Уникальность Бродского, который работает теперь один (тандем Бродский-Уткин распался), как раз и заключается в том, что во всем, что он делает (будь то проект здания, интерьера или инсталляция из любимой Бродским глины), фантастические образы из "бумажного" мира живут и не теряют своей красоты от соприкосновения с реальностью.
Всех утопить
За последние три года, которые Бродский провел главным образом в США, единственным его следом в "реальной" московской архитектуре девяностых стал интерьер одного из залов ресторана Teatro что в "Метрополе". Там он возвел сначала барную стойку, обошедшую все архитектурные журналы, а затем аквариум для омаров в виде палаццо эпохи Ренессанса. Палаццо столь же красив, сколь печален. Печален не потому, что он является последним приютом несчастных членистоногих на пути от цистерны к кастрюле. Гигантские омары, меланхолично передвигающиеся за колоннами и статуями в по-южному лазурной воде, вид имеют устрашающий и особого сочувствия не вызывают. Но вот дворец, большая часть которого находится в буквальном смысле под водой, кажется частью затонувшего в Средиземном море древнего города.
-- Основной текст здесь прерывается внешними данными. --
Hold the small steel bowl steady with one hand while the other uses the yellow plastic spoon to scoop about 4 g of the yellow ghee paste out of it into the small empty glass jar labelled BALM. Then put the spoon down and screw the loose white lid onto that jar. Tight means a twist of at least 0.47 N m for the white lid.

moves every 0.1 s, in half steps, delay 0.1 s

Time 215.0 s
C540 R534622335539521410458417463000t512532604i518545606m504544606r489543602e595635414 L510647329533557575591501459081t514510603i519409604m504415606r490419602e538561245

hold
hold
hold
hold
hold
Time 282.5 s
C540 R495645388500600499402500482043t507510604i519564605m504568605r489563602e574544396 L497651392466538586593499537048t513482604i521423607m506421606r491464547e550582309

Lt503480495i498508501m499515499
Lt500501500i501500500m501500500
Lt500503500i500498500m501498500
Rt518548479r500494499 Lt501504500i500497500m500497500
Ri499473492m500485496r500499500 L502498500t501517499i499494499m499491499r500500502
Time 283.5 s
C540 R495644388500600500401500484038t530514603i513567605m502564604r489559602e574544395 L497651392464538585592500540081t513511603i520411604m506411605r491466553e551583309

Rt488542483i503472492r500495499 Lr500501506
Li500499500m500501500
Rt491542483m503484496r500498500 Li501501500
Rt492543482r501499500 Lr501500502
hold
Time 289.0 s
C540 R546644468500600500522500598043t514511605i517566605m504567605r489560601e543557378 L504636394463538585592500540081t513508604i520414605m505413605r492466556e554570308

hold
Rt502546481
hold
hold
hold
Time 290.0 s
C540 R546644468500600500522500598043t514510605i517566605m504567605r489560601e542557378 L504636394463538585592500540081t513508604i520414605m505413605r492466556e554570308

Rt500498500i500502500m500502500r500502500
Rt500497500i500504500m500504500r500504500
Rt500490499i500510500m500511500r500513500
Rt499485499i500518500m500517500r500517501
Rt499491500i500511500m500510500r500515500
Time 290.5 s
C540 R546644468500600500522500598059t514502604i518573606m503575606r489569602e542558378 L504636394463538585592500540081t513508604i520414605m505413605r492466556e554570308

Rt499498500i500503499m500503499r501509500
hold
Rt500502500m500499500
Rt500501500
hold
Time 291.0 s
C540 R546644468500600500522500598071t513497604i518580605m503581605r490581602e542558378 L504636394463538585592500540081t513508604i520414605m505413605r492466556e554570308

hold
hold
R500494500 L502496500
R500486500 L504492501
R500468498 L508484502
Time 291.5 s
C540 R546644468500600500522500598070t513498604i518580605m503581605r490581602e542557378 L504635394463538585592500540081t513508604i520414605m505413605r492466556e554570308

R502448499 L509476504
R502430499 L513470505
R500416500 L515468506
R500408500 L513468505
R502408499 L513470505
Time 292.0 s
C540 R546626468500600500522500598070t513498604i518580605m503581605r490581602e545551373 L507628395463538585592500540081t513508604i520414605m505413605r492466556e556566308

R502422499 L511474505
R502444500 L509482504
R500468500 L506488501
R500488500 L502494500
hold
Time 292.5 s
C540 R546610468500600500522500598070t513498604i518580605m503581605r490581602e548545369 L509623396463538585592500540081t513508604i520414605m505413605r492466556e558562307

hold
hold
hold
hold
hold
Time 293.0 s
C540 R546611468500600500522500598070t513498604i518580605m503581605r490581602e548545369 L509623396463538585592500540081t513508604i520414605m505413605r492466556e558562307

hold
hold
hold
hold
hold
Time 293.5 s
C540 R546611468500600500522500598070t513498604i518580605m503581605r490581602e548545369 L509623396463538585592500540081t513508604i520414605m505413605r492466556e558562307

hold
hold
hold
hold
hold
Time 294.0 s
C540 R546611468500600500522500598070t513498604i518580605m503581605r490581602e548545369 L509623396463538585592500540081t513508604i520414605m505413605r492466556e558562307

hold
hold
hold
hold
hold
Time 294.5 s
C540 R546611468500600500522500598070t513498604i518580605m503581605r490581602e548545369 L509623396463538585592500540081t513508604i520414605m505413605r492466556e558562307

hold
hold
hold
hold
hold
Если в Москве за последние три года только омары удостоились дворца Бродского, то в США событий было больше. Там прошли две выставки в галерее Рональда Фельдмана в Нью-Йорке, той самой, что задала всемирную моду на Кабакова. Была большая инсталляция на одной из площадей Питтсбурга - Palazzo Nudo (обнаженный дворец) из обломков домов разных времен, заключенных в каркас не то будущего, не то прошлого здания. Palazzo Nudo возникло благодаря программе, которую придумала мэрия Питтсбурга. Раз в четыре года она приглашает кого-либо из известных художников создать в своем городе временное произведение public art - городскую скульптуру или что-то подобное. Но с Бродским у них не все вышло гладко. Хотя его палаццо должен простоять еще как минимум три с половиной года, сердца городских начальников уже сегодня разрываются при мысли о том, что придется его разрушить. Они, конечно, правы. Но короткая жизнь Palazzo Nudo была бы ближе концепции Бродского, норовящего все красивое поскорее отправить в мир иной.
Футурофобия как принцип
Почему Бродский обрекает на гибель свои прекрасные города и дворцы? И почему эта гибель вызывает все же не слезы, а улыбку? На первый вопрос лучше всего отвечает название его давней выставки в той же галерее Гельмана - "Футурофобия". Бродский не любит будущего и считает его штукой пострашнее Везувия, потому что оно не оставляет следов от любимых городов, до неузнаваемости изменяя их черты. Бродский, еще несколько лет назад ездивший по Москве на "Победе" (последний техосмотр, кажется, поставил на этом крест), спасает от будущего все любимое, помещая его в колумбарий, погружая в Лету, заливая противным маслом. Но почему же эта гибель менее всего напоминает слезливую трагедию? Да потому, что в его воображаемых Помпеях и Геркуланумах живут те, кто, узнав о близкой смерти, думает не о том, чего они лишатся, а о том, как археологи, обнаружив их города под слоями застывшей лавы и пепла, будут поражены их красотой и влюбятся в них навсегда.